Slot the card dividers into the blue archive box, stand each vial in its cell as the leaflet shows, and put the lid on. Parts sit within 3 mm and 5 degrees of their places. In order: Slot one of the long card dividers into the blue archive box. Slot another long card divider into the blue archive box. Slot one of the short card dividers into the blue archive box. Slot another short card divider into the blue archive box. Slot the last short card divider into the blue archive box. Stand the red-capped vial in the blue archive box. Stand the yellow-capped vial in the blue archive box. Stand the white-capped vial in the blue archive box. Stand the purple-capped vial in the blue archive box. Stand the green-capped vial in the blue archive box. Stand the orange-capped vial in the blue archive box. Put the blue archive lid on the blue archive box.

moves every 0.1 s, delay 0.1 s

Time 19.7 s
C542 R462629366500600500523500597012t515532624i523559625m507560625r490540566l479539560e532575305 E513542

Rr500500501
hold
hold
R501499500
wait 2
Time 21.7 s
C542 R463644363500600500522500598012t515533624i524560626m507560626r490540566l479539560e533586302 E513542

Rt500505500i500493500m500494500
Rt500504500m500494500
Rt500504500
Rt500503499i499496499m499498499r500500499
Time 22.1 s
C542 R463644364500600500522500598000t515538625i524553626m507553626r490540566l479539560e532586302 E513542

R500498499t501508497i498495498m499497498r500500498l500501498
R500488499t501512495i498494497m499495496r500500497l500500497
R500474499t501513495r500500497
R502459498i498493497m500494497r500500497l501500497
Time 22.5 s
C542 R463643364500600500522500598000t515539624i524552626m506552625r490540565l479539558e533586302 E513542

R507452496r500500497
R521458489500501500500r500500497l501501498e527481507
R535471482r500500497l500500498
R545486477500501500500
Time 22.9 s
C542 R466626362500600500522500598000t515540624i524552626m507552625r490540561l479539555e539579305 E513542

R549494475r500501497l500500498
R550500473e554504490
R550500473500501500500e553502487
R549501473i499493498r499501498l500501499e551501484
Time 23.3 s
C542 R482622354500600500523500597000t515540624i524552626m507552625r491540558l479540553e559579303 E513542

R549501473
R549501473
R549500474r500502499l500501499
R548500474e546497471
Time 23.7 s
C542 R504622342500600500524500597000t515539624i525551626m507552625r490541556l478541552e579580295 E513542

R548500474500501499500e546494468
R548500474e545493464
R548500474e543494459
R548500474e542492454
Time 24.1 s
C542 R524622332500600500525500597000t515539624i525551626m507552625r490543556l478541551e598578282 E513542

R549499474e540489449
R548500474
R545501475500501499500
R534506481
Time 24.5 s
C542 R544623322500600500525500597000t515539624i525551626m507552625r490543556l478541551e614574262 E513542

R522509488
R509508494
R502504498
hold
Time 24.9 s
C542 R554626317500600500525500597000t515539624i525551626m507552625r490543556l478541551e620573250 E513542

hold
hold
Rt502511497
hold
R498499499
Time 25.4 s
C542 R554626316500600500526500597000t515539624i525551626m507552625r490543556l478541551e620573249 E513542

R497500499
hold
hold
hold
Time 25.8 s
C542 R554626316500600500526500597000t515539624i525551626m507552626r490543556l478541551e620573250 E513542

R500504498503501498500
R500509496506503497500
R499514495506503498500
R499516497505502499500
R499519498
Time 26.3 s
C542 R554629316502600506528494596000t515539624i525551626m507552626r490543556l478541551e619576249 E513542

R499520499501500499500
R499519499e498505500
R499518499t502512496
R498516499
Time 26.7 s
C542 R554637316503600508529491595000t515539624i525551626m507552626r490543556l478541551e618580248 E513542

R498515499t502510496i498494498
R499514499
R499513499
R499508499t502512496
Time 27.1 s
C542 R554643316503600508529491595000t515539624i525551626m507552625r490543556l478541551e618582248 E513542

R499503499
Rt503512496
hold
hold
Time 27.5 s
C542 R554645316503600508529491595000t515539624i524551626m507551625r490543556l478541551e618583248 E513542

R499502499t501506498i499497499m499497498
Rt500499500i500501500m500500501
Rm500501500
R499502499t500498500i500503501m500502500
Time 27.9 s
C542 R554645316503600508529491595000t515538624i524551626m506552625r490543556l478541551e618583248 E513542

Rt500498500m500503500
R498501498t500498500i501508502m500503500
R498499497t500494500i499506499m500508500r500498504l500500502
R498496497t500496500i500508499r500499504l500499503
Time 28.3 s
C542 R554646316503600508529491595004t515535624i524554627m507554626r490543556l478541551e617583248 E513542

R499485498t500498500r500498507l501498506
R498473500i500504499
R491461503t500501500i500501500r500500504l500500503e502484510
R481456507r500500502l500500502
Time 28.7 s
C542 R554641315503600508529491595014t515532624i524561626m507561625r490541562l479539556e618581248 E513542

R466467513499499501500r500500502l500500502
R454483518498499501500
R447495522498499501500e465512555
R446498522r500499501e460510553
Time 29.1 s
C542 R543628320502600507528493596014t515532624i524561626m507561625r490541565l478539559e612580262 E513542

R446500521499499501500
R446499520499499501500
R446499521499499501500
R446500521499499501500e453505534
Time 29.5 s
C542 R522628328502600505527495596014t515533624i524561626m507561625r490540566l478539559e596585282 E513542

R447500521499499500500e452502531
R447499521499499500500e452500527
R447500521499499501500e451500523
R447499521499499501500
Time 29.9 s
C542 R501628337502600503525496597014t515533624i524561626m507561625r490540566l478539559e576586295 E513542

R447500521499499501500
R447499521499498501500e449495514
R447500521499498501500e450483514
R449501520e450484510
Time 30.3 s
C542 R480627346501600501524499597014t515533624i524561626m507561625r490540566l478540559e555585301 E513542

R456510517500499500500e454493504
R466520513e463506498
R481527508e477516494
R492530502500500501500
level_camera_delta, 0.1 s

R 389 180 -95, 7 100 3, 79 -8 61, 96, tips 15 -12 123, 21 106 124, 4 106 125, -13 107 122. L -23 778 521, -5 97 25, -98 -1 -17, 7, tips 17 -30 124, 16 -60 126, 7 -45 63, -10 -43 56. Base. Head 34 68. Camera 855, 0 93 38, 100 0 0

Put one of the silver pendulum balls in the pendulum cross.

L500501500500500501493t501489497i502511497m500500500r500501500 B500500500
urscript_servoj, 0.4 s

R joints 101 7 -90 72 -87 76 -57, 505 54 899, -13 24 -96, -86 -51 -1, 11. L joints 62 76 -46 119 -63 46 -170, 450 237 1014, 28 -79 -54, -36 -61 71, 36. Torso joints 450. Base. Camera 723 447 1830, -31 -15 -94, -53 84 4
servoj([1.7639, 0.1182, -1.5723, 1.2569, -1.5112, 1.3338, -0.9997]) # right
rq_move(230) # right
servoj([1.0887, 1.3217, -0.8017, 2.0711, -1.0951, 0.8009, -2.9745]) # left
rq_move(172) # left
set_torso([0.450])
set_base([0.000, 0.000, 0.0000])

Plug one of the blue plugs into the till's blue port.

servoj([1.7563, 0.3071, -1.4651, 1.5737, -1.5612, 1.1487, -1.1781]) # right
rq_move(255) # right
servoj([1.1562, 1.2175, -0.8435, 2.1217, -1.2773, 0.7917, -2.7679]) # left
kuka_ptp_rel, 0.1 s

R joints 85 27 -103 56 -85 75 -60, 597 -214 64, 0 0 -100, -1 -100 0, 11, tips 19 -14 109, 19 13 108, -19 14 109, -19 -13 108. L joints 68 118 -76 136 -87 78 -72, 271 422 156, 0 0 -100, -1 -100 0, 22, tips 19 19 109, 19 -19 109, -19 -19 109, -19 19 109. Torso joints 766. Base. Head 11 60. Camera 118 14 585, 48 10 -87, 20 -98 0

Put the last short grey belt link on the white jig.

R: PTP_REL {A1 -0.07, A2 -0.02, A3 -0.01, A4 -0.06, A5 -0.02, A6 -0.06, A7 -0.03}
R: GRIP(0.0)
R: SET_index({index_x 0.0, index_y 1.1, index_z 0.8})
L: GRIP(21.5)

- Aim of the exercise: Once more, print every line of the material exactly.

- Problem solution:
Slot the card dividers into the blue archive box, stand each vial in its cell as the leaflet shows, and put the lid on. Parts sit within 3 mm and 5 degrees of their places. In order: Slot one of the long card dividers into the blue archive box. Slot another long card divider into the blue archive box. Slot one of the short card dividers into the blue archive box. Slot another short card divider into the blue archive box. Slot the last short card divider into the blue archive box. Stand the red-capped vial in the blue archive box. Stand the yellow-capped vial in the blue archive box. Stand the white-capped vial in the blue archive box. Stand the purple-capped vial in the blue archive box. Stand the green-capped vial in the blue archive box. Stand the orange-capped vial in the blue archive box. Put the blue archive lid on the blue archive box.

moves every 0.1 s, delay 0.1 s

Time 19.7 s
C542 R462629366500600500523500597012t515532624i523559625m507560625r490540566l479539560e532575305 E513542

Rr500500501
hold
hold
R501499500
wait 2
Time 21.7 s
C542 R463644363500600500522500598012t515533624i524560626m507560626r490540566l479539560e533586302 E513542

Rt500505500i500493500m500494500
Rt500504500m500494500
Rt500504500
Rt500503499i499496499m499498499r500500499
Time 22.1 s
C542 R463644364500600500522500598000t515538625i524553626m507553626r490540566l479539560e532586302 E513542

R500498499t501508497i498495498m499497498r500500498l500501498
R500488499t501512495i498494497m499495496r500500497l500500497
R500474499t501513495r500500497
R502459498i498493497m500494497r500500497l501500497
Time 22.5 s
C542 R463643364500600500522500598000t515539624i524552626m506552625r490540565l479539558e533586302 E513542

R507452496r500500497
R521458489500501500500r500500497l501501498e527481507
R535471482r500500497l500500498
R545486477500501500500
Time 22.9 s
C542 R466626362500600500522500598000t515540624i524552626m507552625r490540561l479539555e539579305 E513542

R549494475r500501497l500500498
R550500473e554504490
R550500473500501500500e553502487
R549501473i499493498r499501498l500501499e551501484
Time 23.3 s
C542 R482622354500600500523500597000t515540624i524552626m507552625r491540558l479540553e559579303 E513542

R549501473
R549501473
R549500474r500502499l500501499
R548500474e546497471
Time 23.7 s
C542 R504622342500600500524500597000t515539624i525551626m507552625r490541556l478541552e579580295 E513542

R548500474500501499500e546494468
R548500474e545493464
R548500474e543494459
R548500474e542492454
Time 24.1 s
C542 R524622332500600500525500597000t515539624i525551626m507552625r490543556l478541551e598578282 E513542

R549499474e540489449
R548500474
R545501475500501499500
R534506481
Time 24.5 s
C542 R544623322500600500525500597000t515539624i525551626m507552625r490543556l478541551e614574262 E513542

R522509488
R509508494
R502504498
hold
Time 24.9 s
C542 R554626317500600500525500597000t515539624i525551626m507552625r490543556l478541551e620573250 E513542

hold
hold
Rt502511497
hold
R498499499
Time 25.4 s
C542 R554626316500600500526500597000t515539624i525551626m507552625r490543556l478541551e620573249 E513542

R497500499
hold
hold
hold
Time 25.8 s
C542 R554626316500600500526500597000t515539624i525551626m507552626r490543556l478541551e620573250 E513542

R500504498503501498500
R500509496506503497500
R499514495506503498500
R499516497505502499500
R499519498
Time 26.3 s
C542 R554629316502600506528494596000t515539624i525551626m507552626r490543556l478541551e619576249 E513542

R499520499501500499500
R499519499e498505500
R499518499t502512496
R498516499
Time 26.7 s
C542 R554637316503600508529491595000t515539624i525551626m507552626r490543556l478541551e618580248 E513542

R498515499t502510496i498494498
R499514499
R499513499
R499508499t502512496
Time 27.1 s
C542 R554643316503600508529491595000t515539624i525551626m507552625r490543556l478541551e618582248 E513542

R499503499
Rt503512496
hold
hold
Time 27.5 s
C542 R554645316503600508529491595000t515539624i524551626m507551625r490543556l478541551e618583248 E513542

R499502499t501506498i499497499m499497498
Rt500499500i500501500m500500501
Rm500501500
R499502499t500498500i500503501m500502500
Time 27.9 s
C542 R554645316503600508529491595000t515538624i524551626m506552625r490543556l478541551e618583248 E513542

Rt500498500m500503500
R498501498t500498500i501508502m500503500
R498499497t500494500i499506499m500508500r500498504l500500502
R498496497t500496500i500508499r500499504l500499503
Time 28.3 s
C542 R554646316503600508529491595004t515535624i524554627m507554626r490543556l478541551e617583248 E513542

R499485498t500498500r500498507l501498506
R498473500i500504499
R491461503t500501500i500501500r500500504l500500503e502484510
R481456507r500500502l500500502
Time 28.7 s
C542 R554641315503600508529491595014t515532624i524561626m507561625r490541562l479539556e618581248 E513542

R466467513499499501500r500500502l500500502
R454483518498499501500
R447495522498499501500e465512555
R446498522r500499501e460510553
Time 29.1 s
C542 R543628320502600507528493596014t515532624i524561626m507561625r490541565l478539559e612580262 E513542

R446500521499499501500
R446499520499499501500
R446499521499499501500
R446500521499499501500e453505534
Time 29.5 s
C542 R522628328502600505527495596014t515533624i524561626m507561625r490540566l478539559e596585282 E513542

R447500521499499500500e452502531
R447499521499499500500e452500527
R447500521499499501500e451500523
R447499521499499501500
Time 29.9 s
C542 R501628337502600503525496597014t515533624i524561626m507561625r490540566l478539559e576586295 E513542

R447500521499499501500
R447499521499498501500e449495514
R447500521499498501500e450483514
R449501520e450484510
Time 30.3 s
C542 R480627346501600501524499597014t515533624i524561626m507561625r490540566l478540559e555585301 E513542

R456510517500499500500e454493504
R466520513e463506498
R481527508e477516494
R492530502500500501500
level_camera_delta, 0.1 s

R 389 180 -95, 7 100 3, 79 -8 61, 96, tips 15 -12 123, 21 106 124, 4 106 125, -13 107 122. L -23 778 521, -5 97 25, -98 -1 -17, 7, tips 17 -30 124, 16 -60 126, 7 -45 63, -10 -43 56. Base. Head 34 68. Camera 855, 0 93 38, 100 0 0

Put one of the silver pendulum balls in the pendulum cross.

L500501500500500501493t501489497i502511497m500500500r500501500 B500500500
urscript_servoj, 0.4 s

R joints 101 7 -90 72 -87 76 -57, 505 54 899, -13 24 -96, -86 -51 -1, 11. L joints 62 76 -46 119 -63 46 -170, 450 237 1014, 28 -79 -54, -36 -61 71, 36. Torso joints 450. Base. Camera 723 447 1830, -31 -15 -94, -53 84 4
servoj([1.7639, 0.1182, -1.5723, 1.2569, -1.5112, 1.3338, -0.9997]) # right
rq_move(230) # right
servoj([1.0887, 1.3217, -0.8017, 2.0711, -1.0951, 0.8009, -2.9745]) # left
rq_move(172) # left
set_torso([0.450])
set_base([0.000, 0.000, 0.0000])

Plug one of the blue plugs into the till's blue port.

servoj([1.7563, 0.3071, -1.4651, 1.5737, -1.5612, 1.1487, -1.1781]) # right
rq_move(255) # right
servoj([1.1562, 1.2175, -0.8435, 2.1217, -1.2773, 0.7917, -2.7679]) # left
kuka_ptp_rel, 0.1 s

R joints 85 27 -103 56 -85 75 -60, 597 -214 64, 0 0 -100, -1 -100 0, 11, tips 19 -14 109, 19 13 108, -19 14 109, -19 -13 108. L joints 68 118 -76 136 -87 78 -72, 271 422 156, 0 0 -100, -1 -100 0, 22, tips 19 19 109, 19 -19 109, -19 -19 109, -19 19 109. Torso joints 766. Base. Head 11 60. Camera 118 14 585, 48 10 -87, 20 -98 0

Put the last short grey belt link on the white jig.

R: PTP_REL {A1 -0.07, A2 -0.02, A3 -0.01, A4 -0.06, A5 -0.02, A6 -0.06, A7 -0.03}
R: GRIP(0.0)
R: SET_index({index_x 0.0, index_y 1.1, index_z 0.8})
L: GRIP(21.5)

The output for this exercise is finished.